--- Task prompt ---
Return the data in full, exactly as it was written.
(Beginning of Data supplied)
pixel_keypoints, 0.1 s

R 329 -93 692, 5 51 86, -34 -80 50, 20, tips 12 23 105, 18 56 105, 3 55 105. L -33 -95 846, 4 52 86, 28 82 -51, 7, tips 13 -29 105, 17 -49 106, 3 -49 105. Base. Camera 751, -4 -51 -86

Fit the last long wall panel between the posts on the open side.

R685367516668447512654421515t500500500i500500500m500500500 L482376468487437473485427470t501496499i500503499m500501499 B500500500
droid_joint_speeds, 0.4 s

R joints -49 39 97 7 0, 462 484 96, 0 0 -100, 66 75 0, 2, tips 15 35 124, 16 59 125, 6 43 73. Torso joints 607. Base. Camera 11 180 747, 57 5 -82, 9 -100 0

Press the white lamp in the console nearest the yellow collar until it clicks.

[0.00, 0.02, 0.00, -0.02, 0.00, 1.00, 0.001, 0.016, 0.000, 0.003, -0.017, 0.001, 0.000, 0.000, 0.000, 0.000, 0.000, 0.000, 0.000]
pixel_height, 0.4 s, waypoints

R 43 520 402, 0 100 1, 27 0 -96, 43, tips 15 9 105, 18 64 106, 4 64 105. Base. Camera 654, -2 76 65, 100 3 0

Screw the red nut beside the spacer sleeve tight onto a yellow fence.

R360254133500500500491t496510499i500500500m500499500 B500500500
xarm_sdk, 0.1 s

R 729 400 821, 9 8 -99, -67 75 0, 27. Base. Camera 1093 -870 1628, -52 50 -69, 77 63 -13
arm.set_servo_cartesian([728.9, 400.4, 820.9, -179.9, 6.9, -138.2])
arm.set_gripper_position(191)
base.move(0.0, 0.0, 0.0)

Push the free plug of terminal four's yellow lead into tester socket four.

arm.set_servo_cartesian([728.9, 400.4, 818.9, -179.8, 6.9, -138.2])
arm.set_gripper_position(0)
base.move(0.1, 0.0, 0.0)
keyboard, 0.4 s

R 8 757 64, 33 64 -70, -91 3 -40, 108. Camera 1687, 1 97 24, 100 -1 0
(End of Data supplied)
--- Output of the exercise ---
pixel_keypoints, 0.1 s

R 329 -93 692, 5 51 86, -34 -80 50, 20, tips 12 23 105, 18 56 105, 3 55 105. L -33 -95 846, 4 52 86, 28 82 -51, 7, tips 13 -29 105, 17 -49 106, 3 -49 105. Base. Camera 751, -4 -51 -86

Fit the last long wall panel between the posts on the open side.

R685367516668447512654421515t500500500i500500500m500500500 L482376468487437473485427470t501496499i500503499m500501499 B500500500
droid_joint_speeds, 0.4 s

R joints -49 39 97 7 0, 462 484 96, 0 0 -100, 66 75 0, 2, tips 15 35 124, 16 59 125, 6 43 73. Torso joints 607. Base. Camera 11 180 747, 57 5 -82, 9 -100 0

Press the white lamp in the console nearest the yellow collar until it clicks.

[0.00, 0.02, 0.00, -0.02, 0.00, 1.00, 0.001, 0.016, 0.000, 0.003, -0.017, 0.001, 0.000, 0.000, 0.000, 0.000, 0.000, 0.000, 0.000]
pixel_height, 0.4 s, waypoints

R 43 520 402, 0 100 1, 27 0 -96, 43, tips 15 9 105, 18 64 106, 4 64 105. Base. Camera 654, -2 76 65, 100 3 0

Screw the red nut beside the spacer sleeve tight onto a yellow fence.

R360254133500500500491t496510499i500500500m500499500 B500500500
xarm_sdk, 0.1 s

R 729 400 821, 9 8 -99, -67 75 0, 27. Base. Camera 1093 -870 1628, -52 50 -69, 77 63 -13
arm.set_servo_cartesian([728.9, 400.4, 820.9, -179.9, 6.9, -138.2])
arm.set_gripper_position(191)
base.move(0.0, 0.0, 0.0)

Push the free plug of terminal four's yellow lead into tester socket four.

arm.set_servo_cartesian([728.9, 400.4, 818.9, -179.8, 6.9, -138.2])
arm.set_gripper_position(0)
base.move(0.1, 0.0, 0.0)
keyboard, 0.4 s

R 8 757 64, 33 64 -70, -91 3 -40, 108. Camera 1687, 1 97 24, 100 -1 0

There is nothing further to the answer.